New year… hmm.
Honestly, it almost feels the same as every other year, ups and downs. But if I really think about it, this year was better than the last.
As with every year, and every day, sometimes I did bad, sometimes I did good. Nothing new.
I lost my menstruation this year, and… I think I’ve accepted it but it's not the final destination yet. The same way I accepted losing my strong feet and gaining metal plates and 7 long ass screws. Both are cool in their own way... but accepting it wasn’t easy at first.
The people around me are mostly great...kind, patient, most of them I believe are good souls.
My husband, especially, had to handle most of my nonsense, that includea my fam and friends, oh the ExCo gang dealt my nonsense a lot, imma say sorry raya nanti yep2.
It feels really good to be able to express myself. To have deep talks.
To understand more things, improve together, fight together (just to survive), understanding each other, play games together.
It feels good, man.
I love hearing your stories and seeing your progress.
Some of you are climbing out of critical situations.
Some of you are facing even more problems and feeling lost.
Some of you are starting new journeys.
Some of you are staying comfortably where you are.
And some of you just… disappeared.
Watching all of this makes me want to stay. To see what happens next this year.
My goal isn’t anything grand.
I just want to witness your journeys.
It reassures me.
I’ll remember you somewhere along the way.
And I’ll try to improve myself too, so maybe, one day, you can be proud of me.
I'll be 30 this year, who would know I have possibly ro reach to this age. Bruh~ IM OLDDD T-T. I just wanna a good job and be stable. That's all. I want to grow around people who wants to grow with me. I want to see people work together around me, I want to be in control of myself.

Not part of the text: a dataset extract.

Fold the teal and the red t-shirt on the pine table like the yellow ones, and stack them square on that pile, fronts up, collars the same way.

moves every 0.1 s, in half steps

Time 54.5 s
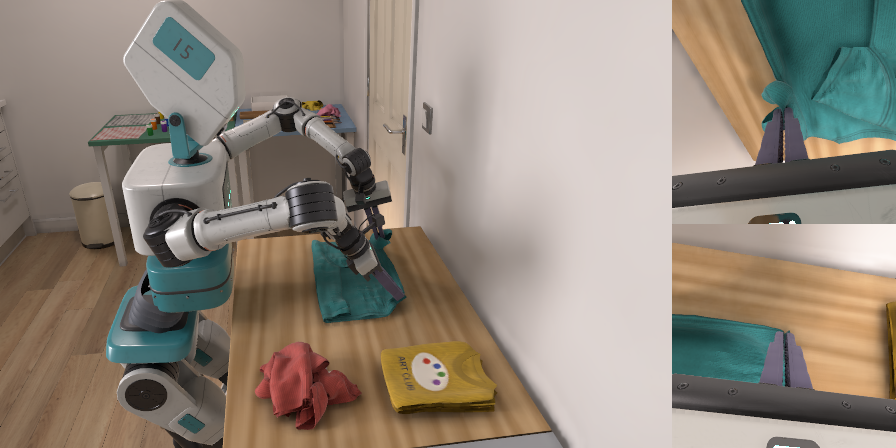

I hope to stay Malaysian while being in Singapore. I used to not care about it untill I'm scared if I lose my value and identity as Malaysian. I'm Singaporean too.
I want the coexistence.
But I’ve been Malaysian for almost 30 years.
Those values shaped how I speak, how I care, how I endure, how I survive.
I want to keep that part of me.
I want to share it.
I want to carry it with me until the day I die.
I'll be more focus on writing this year to note for the future.